EUM (End User Monitoring) Cloud Service is our on-demand, cloud based, multi-tenant SaaS infrastructure that acts as an aggregator for the entire EUM metrics traffic. All the EUM metrics from the end user browsers from different customers are reported to EUM Cloud service. The raw browser information received from the browser is verified, aggregated, and rolled up at the EUM Cloud Service. All the AppDynamics Controllers (SaaS or on-premise) connect to the EUM Cloud service to download metrics every minute, for each application.

Design Challenges

On-Demand highly available

End users access customer web applications anywhere in the world and any time of the day in different time zones, whenever an AppDynamics instrumented web page is accessed. From the browser, EUM metrics are reported to the EUM Cloud Service. This requires a highly available on-demand system accessed from different geo locations and different time zones.
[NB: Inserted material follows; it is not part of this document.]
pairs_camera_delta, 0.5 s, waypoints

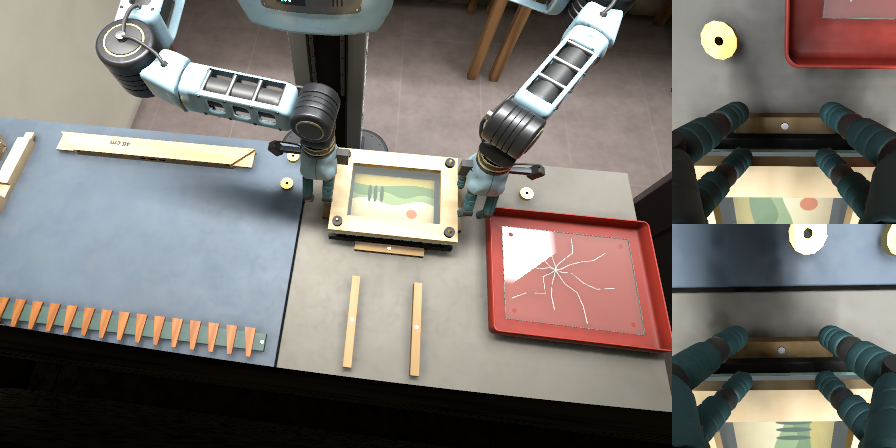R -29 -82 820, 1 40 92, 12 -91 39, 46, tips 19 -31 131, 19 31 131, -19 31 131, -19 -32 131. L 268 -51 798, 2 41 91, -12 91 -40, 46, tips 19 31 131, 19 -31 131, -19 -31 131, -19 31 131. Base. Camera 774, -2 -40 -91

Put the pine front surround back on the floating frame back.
Extremely Concurrent usage

All end users of all AppDynamics customers using EUM solution continuously report browser information on the same EUM Cloud Service. EUM Cloud Service processes all the reported browser information concurrently and generate metrics and collect snapshot samples continuously.

High Scalability

The usage pattern for different applications throughout the day is different; the number of records to be processed at EUM Cloud vary with different applications at different times. The EUM Cloud Service automatically scale up to handle any surge in the incoming records and accordingly scale down with lower load.

Multi Tenancy support

The EUM Cloud Service process EUM metrics reported from different applications for different customers; the cloud service provides multi-tenancy. The reported browser information is partitioned based on customers and their different applications. EUM Cloud Service provides a mechanism for different customer controllers to download aggregated metrics and snapshots based on customer and application identification.

Cost

The EUM Cloud Service needs to be able to dynamically scale based on demand. The problem with supporting massive scale is that we have to pay for hardware upfront and over provision to handle huge spikes. One of the motivating factors when choosing to use Amazon Web Services is that costs scale linearly with demand.

Architecture

The EUM Cloud Service is hosted on Amazon Web Services infrastructure for horizontal scaling. The service has two functional components – collector and aggregator. Multiple instances of these components work in parallel to collect and aggregate the EUM metrics received from the end user browser/device. The transient metric data be transient is stored in Amazon S3 buckets. All the meta data information related to applications and other configuration is stored in the Amazon DynamoDB tables.

A single page load will send one or more beacon–one per base page and every iframe onload and one per ajax request. Javascript errors occurring post page load are also sent as error beacons.

The functionality of the nodes is to receive the metric data from the browser and process it for the controller:

  • Resolve the GEO information (request coming from the country/region/city) and add it to the metric using a in-process maxmind Geo-resolver.
  • Parse the User-Agent information and add browser information, device information and OS information to the metrics.
  • Validate the incoming browser reported metrics and discard invalid metrics
  • Mark the metrics/snapshots SLOW/VERY SLOW categories based on a dynamic standard deviation algorithm or using static threshold

Load Testing

For maximum scalability, we leverage Amazon Web Services global presence for optimal performance in every region (Virginia, Oregon, Ireland, Tokyo, Singapore, Sao Paulo). In our most recent load test, we tested the system as a collective to about 6.5 B requests per day. The system is designed to easily scale up as needed to support infinite load. We’ve tested the system running at many billions of requests per day without breaking a sweat.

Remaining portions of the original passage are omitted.